Overriding the index
View
To override the index
view provided by the OasRails engine, follow these steps:
-
Create the Override View File: In your host application, create a new file at the path
app/views/oas_rails/oas_rails/index.html.erb
. If the directories do not exist, you will need to create them. -
Customize the View: Open the newly created
index.html.erb
file and add your custom HTML and ERB code to display the OAS as desired. You can refer to the source code of this project for guidance.
Using the Custom View
Once the custom view file is in place, Rails will automatically use it instead of the view provided by the OasRails engine. This allows you to fully customize the presentation of the OAS without modifying the engine's code.
Contributing
Contributions are what make the open source community such an amazing place to learn, inspire, and create. Any contributions you make are greatly appreciated. If you have a suggestion that would make this better, please fork the repo and create a pull request. You can also simply open an issue with the tag "enhancement". Don't forget to give the project a star⭐! Thanks again!
- Fork the Project
- Create your Feature Branch (
git checkout -b feature/AmazingFeature
) - Commit your Changes (
git commit -m 'Add some AmazingFeature'
) - Push to the Branch (
git push origin feature/AmazingFeature
) - Open a Pull Request
Roadmap and Ideas for Improvement
- Clean, document and structure the code
- Support documentation of authentication methods
- Define Global Tags/Configuration (e.g., common responses like 404 errors)

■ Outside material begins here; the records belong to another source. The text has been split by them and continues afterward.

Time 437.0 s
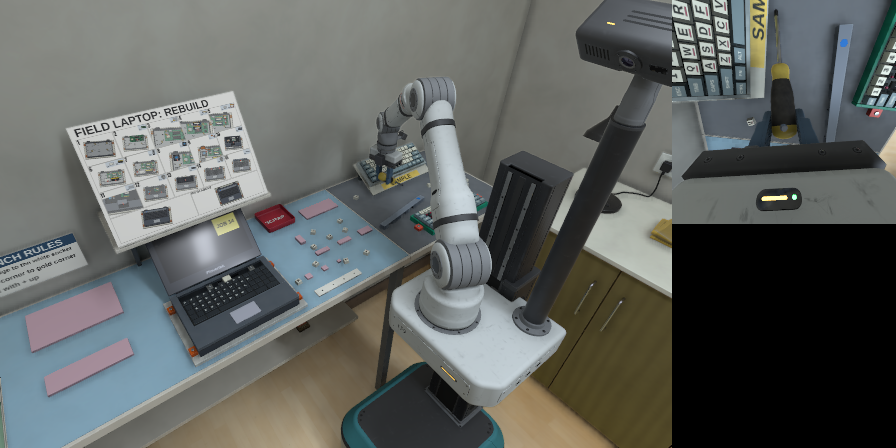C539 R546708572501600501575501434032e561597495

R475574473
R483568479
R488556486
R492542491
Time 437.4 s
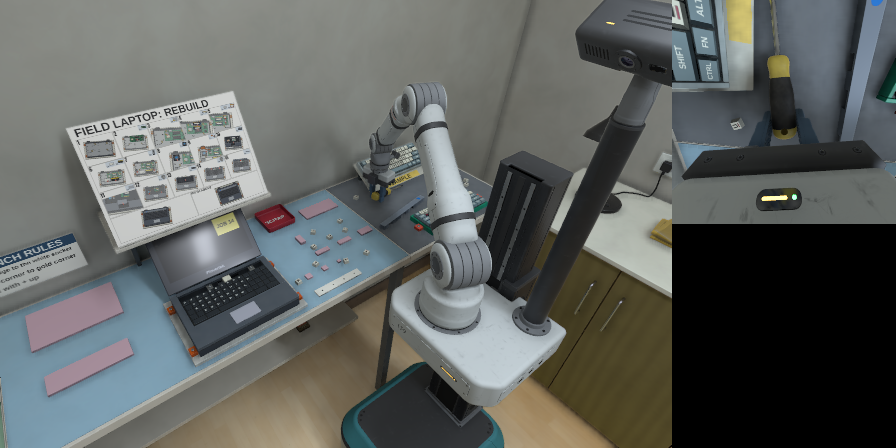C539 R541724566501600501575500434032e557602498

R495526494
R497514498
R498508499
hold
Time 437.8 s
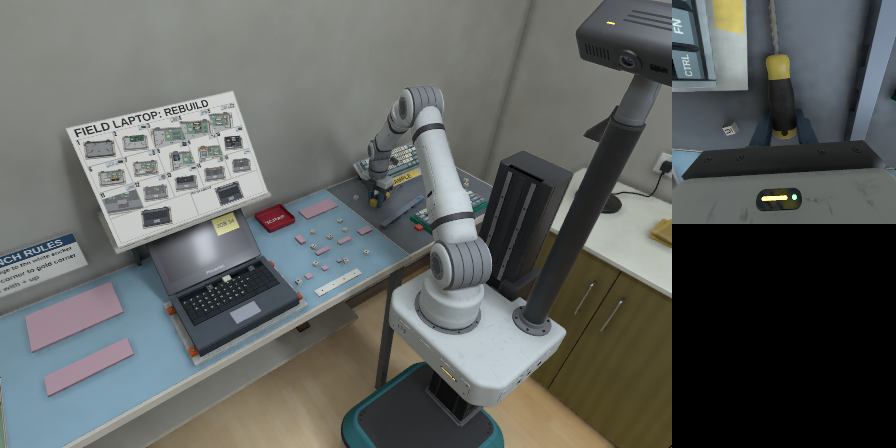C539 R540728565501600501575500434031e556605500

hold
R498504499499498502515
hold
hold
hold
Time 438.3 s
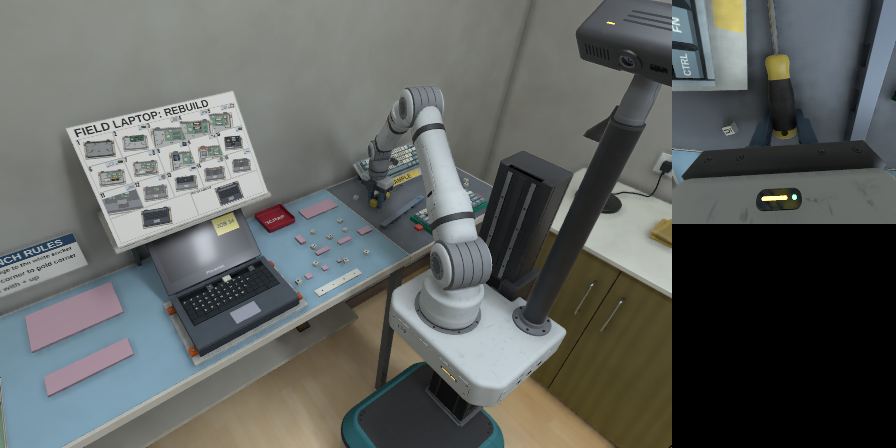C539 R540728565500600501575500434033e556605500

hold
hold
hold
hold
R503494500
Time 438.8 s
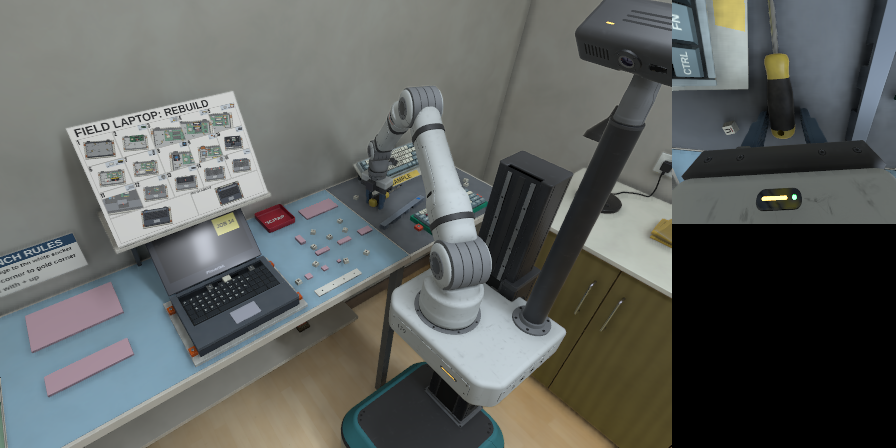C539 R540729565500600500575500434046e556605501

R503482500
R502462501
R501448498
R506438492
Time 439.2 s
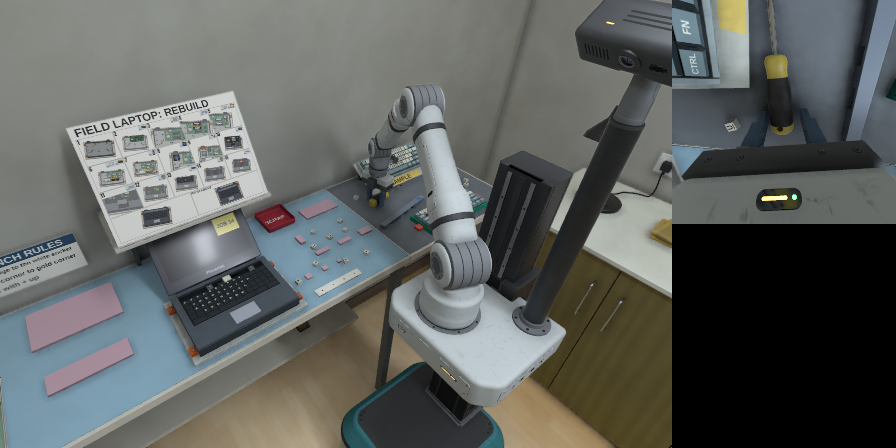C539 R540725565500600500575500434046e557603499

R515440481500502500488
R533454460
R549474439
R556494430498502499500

- Post-process the JSON and replace common objects with references to components
- Create a temporary file with the JSON in production mode to avoid rebuilding it on every request
- Create tags for popular gems used in APIs (e.g., a
@pagy
tag for common pagination parameters) - Add basic authentication to OAS and UI for security reasons (Solution documented, not need to be managed by the engine)
- Implement ability to define OAS by namespaces (e.g., generate OAS for specific routes like
/api
or separate versions V1 and V2)
License
The gem is available as open source under the terms of the GPL-3.0.